Intermittent Write Performance Issues in TiDB Database

Note:
This topic has been translated from a Chinese forum by GPT and might contain errors.

Original topic: tidb数据库间歇出现写入性能问题

| username: TiDBer_I2NHtzjz

[TiDB Usage Environment] Production Environment
[TiDB Version] 8.1
[Reproduction Path] What operations were performed when the problem occurred
The issue occurs intermittently every day and has not been resolved yet.
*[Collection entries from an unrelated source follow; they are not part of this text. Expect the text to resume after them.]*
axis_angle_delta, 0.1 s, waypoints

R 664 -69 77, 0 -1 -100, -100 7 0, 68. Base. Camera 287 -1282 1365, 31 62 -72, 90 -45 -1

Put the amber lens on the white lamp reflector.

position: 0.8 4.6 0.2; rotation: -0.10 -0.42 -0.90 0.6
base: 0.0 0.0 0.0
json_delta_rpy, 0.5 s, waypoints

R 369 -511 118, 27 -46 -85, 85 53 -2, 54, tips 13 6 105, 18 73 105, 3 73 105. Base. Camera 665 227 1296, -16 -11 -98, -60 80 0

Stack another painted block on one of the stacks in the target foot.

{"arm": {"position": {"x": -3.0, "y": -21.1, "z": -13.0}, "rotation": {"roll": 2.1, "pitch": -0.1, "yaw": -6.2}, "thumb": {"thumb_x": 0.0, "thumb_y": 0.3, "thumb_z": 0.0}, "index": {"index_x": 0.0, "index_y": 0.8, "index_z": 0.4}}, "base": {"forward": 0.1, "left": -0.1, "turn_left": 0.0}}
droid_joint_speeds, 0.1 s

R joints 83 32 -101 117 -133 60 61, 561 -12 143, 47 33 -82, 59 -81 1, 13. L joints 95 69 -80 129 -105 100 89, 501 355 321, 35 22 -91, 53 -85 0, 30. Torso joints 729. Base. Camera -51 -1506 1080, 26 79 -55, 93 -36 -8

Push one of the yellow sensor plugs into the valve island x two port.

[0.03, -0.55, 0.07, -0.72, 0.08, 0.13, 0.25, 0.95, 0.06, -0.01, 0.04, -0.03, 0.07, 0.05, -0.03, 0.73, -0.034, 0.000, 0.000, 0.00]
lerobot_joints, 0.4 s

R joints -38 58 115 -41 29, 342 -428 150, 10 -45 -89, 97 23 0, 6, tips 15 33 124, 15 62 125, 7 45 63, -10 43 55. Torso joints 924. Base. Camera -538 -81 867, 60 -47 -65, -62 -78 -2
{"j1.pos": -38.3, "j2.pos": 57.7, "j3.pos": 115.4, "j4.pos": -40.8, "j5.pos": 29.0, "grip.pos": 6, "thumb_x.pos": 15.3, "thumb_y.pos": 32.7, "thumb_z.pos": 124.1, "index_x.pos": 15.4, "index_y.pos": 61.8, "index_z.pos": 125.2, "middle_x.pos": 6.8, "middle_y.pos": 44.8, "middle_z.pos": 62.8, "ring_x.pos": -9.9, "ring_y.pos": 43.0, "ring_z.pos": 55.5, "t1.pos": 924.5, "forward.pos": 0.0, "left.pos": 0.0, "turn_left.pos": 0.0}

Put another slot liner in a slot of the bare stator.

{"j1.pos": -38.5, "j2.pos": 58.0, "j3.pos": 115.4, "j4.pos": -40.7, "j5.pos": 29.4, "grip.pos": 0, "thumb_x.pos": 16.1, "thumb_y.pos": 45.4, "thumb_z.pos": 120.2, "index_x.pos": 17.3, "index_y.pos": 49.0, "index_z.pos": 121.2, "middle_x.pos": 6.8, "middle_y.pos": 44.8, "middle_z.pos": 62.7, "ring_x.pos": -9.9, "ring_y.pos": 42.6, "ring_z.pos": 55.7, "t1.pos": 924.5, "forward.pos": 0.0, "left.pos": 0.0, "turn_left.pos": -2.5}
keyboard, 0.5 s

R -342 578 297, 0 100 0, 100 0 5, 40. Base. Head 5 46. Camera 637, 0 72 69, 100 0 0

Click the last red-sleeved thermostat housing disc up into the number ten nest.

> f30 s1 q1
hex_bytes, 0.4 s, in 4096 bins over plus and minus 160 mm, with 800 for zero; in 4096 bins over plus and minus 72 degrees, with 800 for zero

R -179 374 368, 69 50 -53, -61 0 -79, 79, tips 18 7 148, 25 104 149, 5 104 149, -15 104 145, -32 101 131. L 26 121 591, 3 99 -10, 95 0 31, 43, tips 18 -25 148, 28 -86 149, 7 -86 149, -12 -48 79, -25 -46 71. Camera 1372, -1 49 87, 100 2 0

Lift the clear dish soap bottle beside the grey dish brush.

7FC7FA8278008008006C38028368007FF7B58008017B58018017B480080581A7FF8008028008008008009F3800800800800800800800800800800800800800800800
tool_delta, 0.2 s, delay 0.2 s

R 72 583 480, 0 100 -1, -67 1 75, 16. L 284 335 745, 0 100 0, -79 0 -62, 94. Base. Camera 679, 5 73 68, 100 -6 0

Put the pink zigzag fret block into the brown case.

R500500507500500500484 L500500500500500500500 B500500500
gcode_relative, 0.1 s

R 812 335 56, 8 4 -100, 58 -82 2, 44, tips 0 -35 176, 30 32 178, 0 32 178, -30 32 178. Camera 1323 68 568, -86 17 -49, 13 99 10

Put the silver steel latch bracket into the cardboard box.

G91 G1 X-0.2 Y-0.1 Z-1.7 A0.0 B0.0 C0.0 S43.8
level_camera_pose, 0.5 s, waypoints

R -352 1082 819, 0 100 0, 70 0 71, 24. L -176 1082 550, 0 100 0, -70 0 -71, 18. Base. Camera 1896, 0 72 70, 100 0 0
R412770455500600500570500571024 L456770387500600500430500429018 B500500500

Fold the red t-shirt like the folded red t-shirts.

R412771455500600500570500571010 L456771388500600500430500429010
[Encountered Problem: Problem Phenomenon and Impact]
The TiDB database is configured with a total of 9 nodes, 3 PD, 3 TiDBServer, and 3 TiKV (25, 26, 27). Recently, there has been an intermittent write performance issue. When the problem occurs, simple SQL updates take more than 10 seconds to execute. There is no obvious pattern to the fault, and the occurrence time and the SQL execution time are not fixed. Checking the host parameters during the fault, there are no significant changes in CPU, memory, disk IO, or network parameters. Using the “Slow Query” feature in the dashboard, I located the slow SQL updates and found that the time-consuming part is mainly in the “Prewrite phase”. In the logs of node 25 on the dashboard, there is an error at the same time point: “[store 4] async write too slow, write_kv: 0s, write_raft: 14.781872366s, send: 0.000012071s, callback: 0.000010795s thread: store-writer-0”] [takes=14781] [thread_id=136]", which I understand to mean that the raft log write time took 14.7 seconds. Based on this clue, I checked the TiDB parameters on the Grafana system and ruled out several possible causes:

  1. Ruled out short-term performance issues caused by region compression. (The parameters under write Stall kv are normal with no significant changes)
  2. Ruled out write pressure issues caused by uneven region distribution. (The region parameters on the db-bigdata-accdb-Overview panel are normal)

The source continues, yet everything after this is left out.